Reputation: 764
For the following two matrix,
yy=matrix(c(1:40), nrow = 10, ncol = 8)
tt=diag(1:4)
I would like to create a new matrix yy_new=matrix(NA, nrow = 10, ncol=ncol(tt))
by multiplying each row and first 4 column
of yy
by tt
. Example, for the first row yy_new=yy[1,1:4]%*%tt
, second row is
yy_new=yy[2,1:4]%*%tt
. Finally I want the mean of yy_new
at each column as yy_new=apply(yy_new,2,mean)
. The folowing loop is working well, but for large data set it is time comsuming.

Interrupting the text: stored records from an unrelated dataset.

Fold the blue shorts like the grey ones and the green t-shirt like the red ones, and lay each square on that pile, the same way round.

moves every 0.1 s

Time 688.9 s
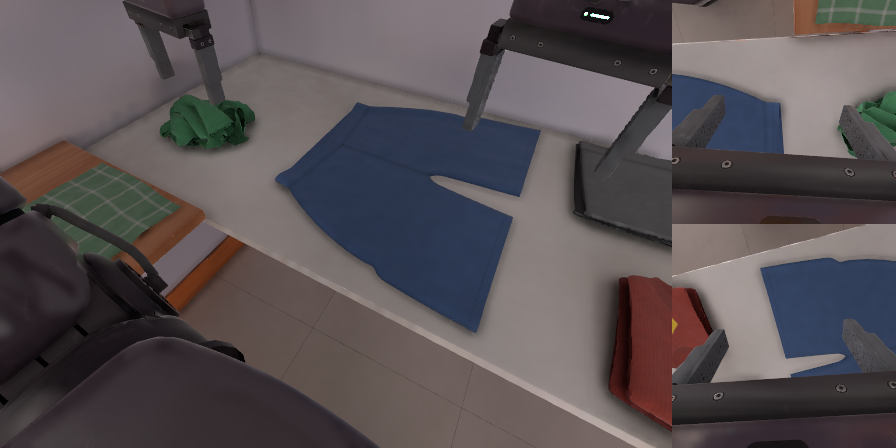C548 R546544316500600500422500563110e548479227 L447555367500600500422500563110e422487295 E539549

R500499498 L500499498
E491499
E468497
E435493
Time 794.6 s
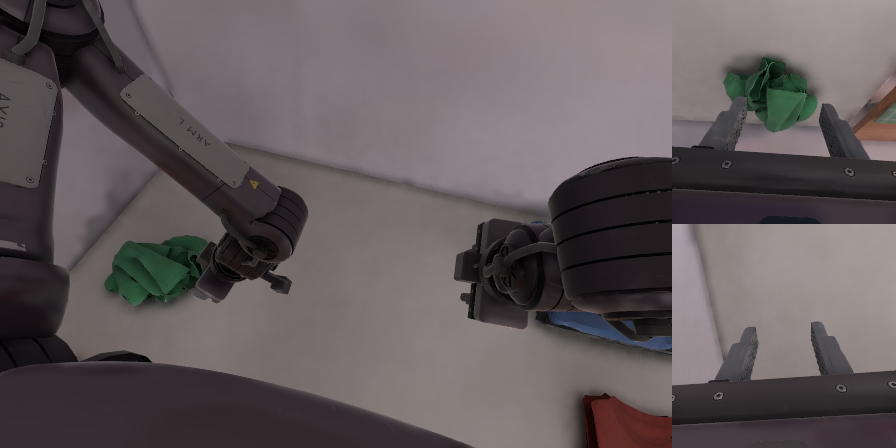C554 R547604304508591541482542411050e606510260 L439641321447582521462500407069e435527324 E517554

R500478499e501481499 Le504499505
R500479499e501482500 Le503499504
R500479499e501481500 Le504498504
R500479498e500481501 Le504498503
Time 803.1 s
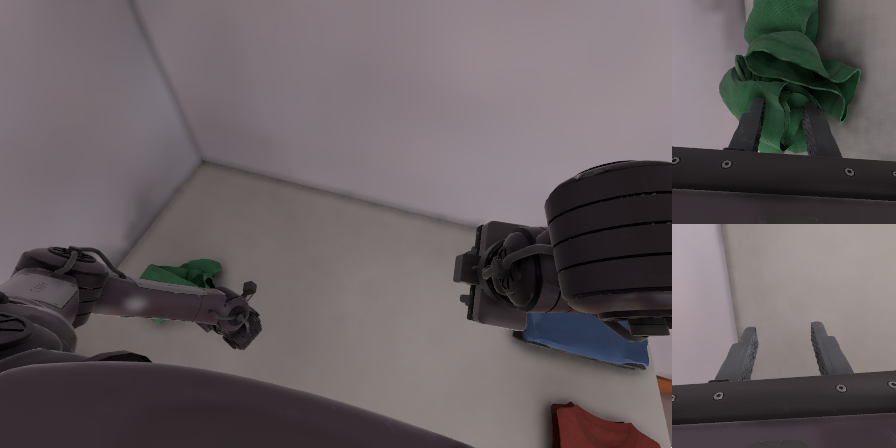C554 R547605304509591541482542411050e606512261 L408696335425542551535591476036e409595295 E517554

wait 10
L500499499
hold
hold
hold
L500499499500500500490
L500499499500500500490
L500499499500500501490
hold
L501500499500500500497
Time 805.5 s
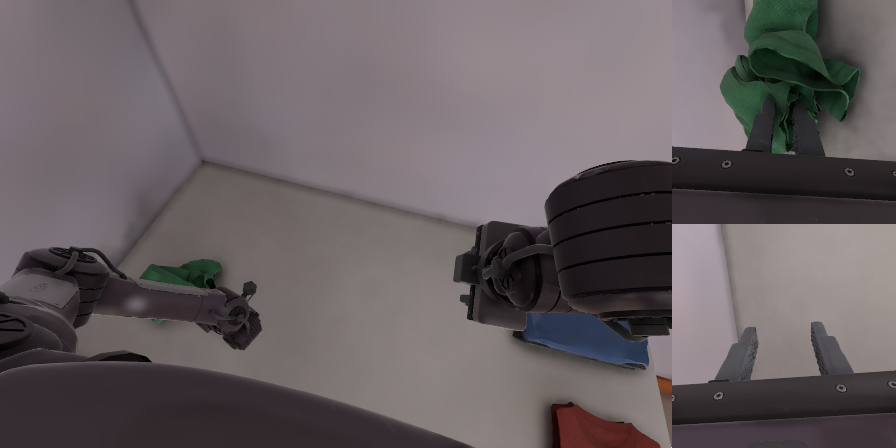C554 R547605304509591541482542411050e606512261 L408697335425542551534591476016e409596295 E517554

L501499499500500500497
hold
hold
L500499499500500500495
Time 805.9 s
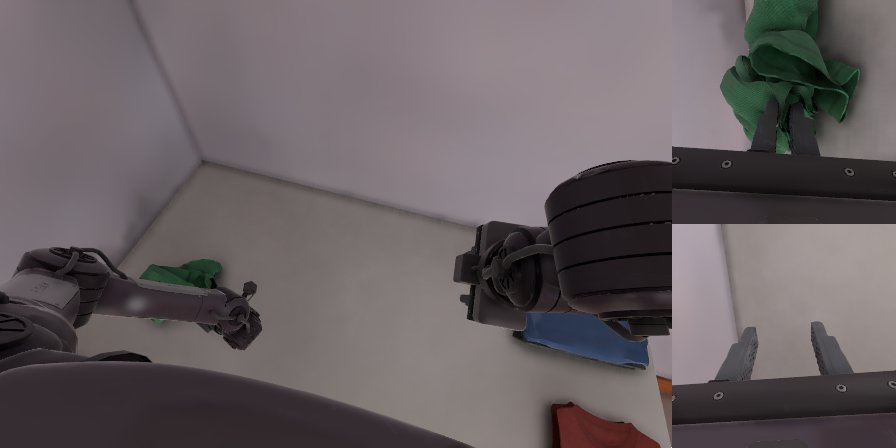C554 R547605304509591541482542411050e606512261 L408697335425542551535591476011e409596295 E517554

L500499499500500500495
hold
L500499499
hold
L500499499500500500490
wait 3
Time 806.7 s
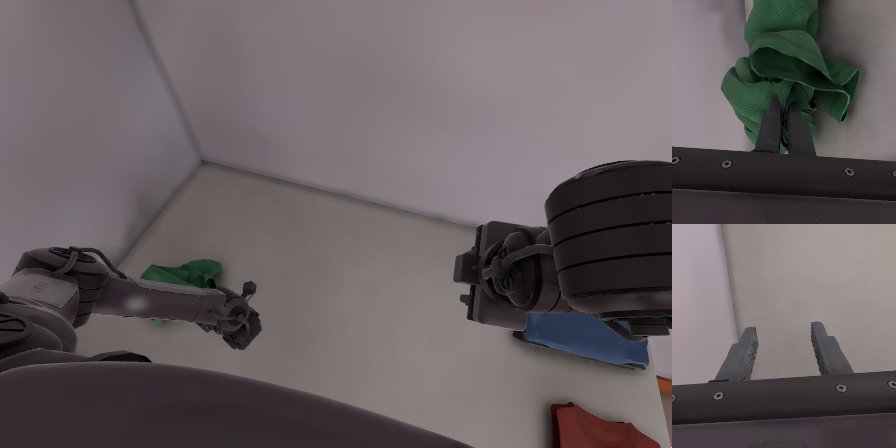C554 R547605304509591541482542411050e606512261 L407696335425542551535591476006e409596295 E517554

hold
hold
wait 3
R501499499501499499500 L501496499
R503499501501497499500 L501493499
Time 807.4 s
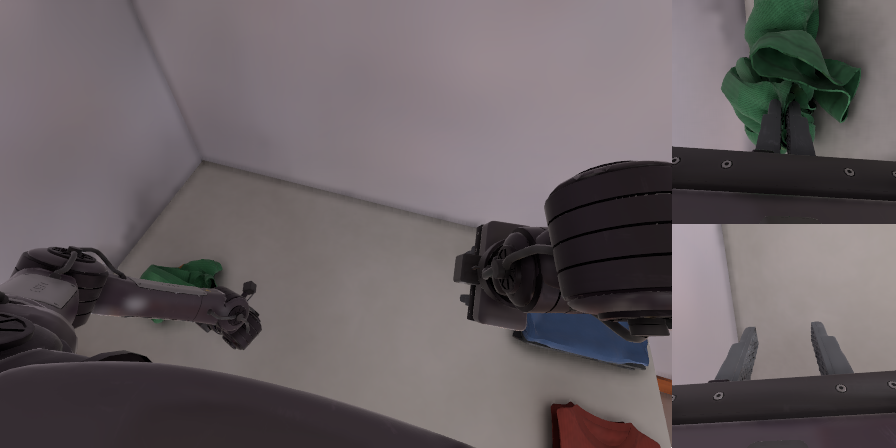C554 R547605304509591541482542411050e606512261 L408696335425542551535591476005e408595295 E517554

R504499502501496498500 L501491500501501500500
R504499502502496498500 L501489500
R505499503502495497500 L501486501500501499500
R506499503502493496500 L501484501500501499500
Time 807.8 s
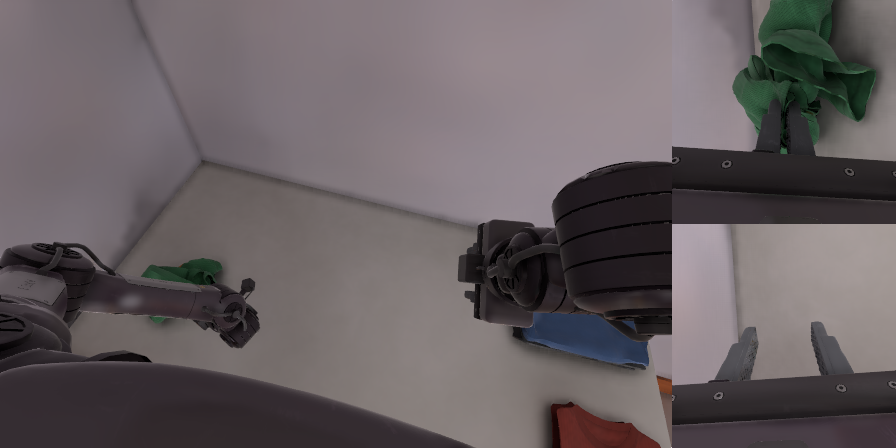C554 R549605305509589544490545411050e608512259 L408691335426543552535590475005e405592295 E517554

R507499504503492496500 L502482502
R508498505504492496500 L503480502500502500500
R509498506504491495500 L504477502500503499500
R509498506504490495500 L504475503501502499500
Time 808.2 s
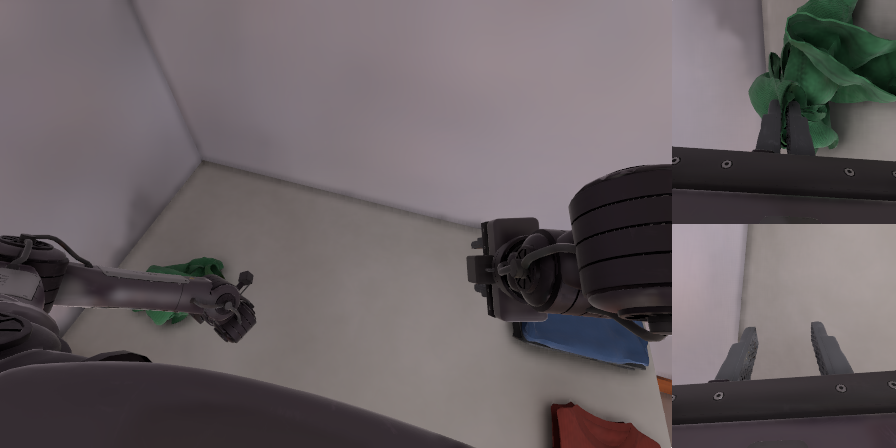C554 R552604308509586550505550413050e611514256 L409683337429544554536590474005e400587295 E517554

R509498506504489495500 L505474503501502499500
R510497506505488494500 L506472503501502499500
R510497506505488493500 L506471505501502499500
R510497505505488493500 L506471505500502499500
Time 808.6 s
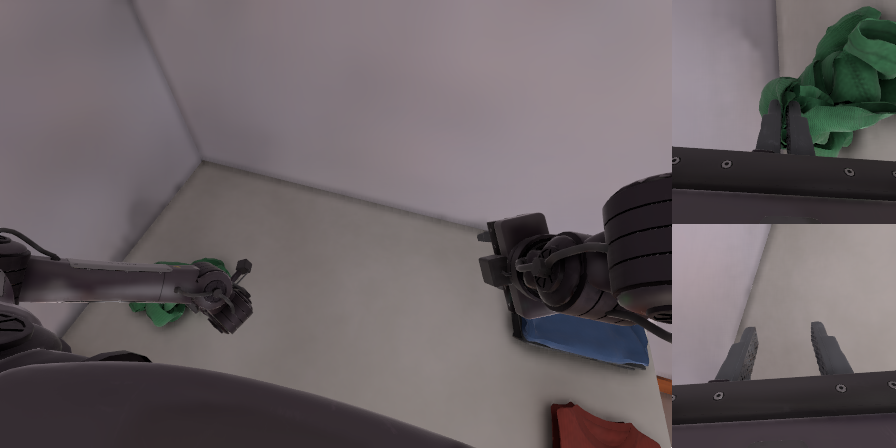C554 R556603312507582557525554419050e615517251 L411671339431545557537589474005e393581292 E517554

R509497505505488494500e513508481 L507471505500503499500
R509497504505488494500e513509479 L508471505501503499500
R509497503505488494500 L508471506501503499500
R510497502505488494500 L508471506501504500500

yy_new=matrix(NA, nrow = 10, ncol=ncol(tt))
for ( it in 1:10){
for ( tim in 1:4){
yy_new[it, tim]=yy[it,tim]*tt[tim,tim]
}
}
yy_new=apply(yy_new,2,mean)
similarly, I want another matrix yy_new1
by considering the last four column of yy
yy_new1=matrix(NA, nrow = 10, ncol=ncol(tt))
How can I do it efficiently using any built-in function or customized function? Any help is appreciated.
Upvotes: 1
Views: 658
Reputation: 50668
Here is a shorter (and faster) version for yy_new
yy_new <- rowMeans(apply(yy[, 1:4], 1, function(row) row %*% tt))
Similarly for the last 4 columns of yy
yy_new1 <- rowMeans(apply(yy[, (ncol(yy)-3):ncol(yy)], 1, function(row) row %*% tt))
Note that rowMeans
and colMeans
are generally faster than apply(..., 1, mean)
and apply(..., 2, mean)
.
Here are results from a microbenchmark
comparison
library(microbenchmark)
res <- microbenchmark(
rowMeans_apply = {
yy_new = rowMeans(apply(yy[, 1:4], 1, function(row) row %*% tt))
},
for_loop = {
yy_new=matrix(NA, nrow = 10, ncol=ncol(tt))
for ( it in 1:10){
for ( tim in 1:4){
yy_new[it, tim]=yy[it,tim]*tt[tim,tim]
}
}
}
)
res
#Unit: microseconds
# expr min lq mean median uq max neval
# rowMeans_apply 73.148 82.097 116.8959 101.329 123.863 1348.141 100
# for_loop 3985.521 4141.633 5017.9808 4421.285 5020.425 18574.364 100
In response to your comment, you could do something like this:
f <- function(x) rowMeans(apply(x, 1, function(row) row %*% tt))
sapply(split.default(as.data.frame(yy), rep(1:2, each = 4)), f)
# 1 2
#[1,] 5.5 5.5
#[2,] 31.0 31.0
#[3,] 76.5 76.5
#[4,] 142.0 142.0
Explanation: split.default
here splits the data.frame
into the first 4 and last 4 columns and stores them as two data.frame
s in a list
; then we use sapply
to loop through the list
elements and calculate the required quantity as requested. The resulting output object is a matrix
.
Upvotes: 1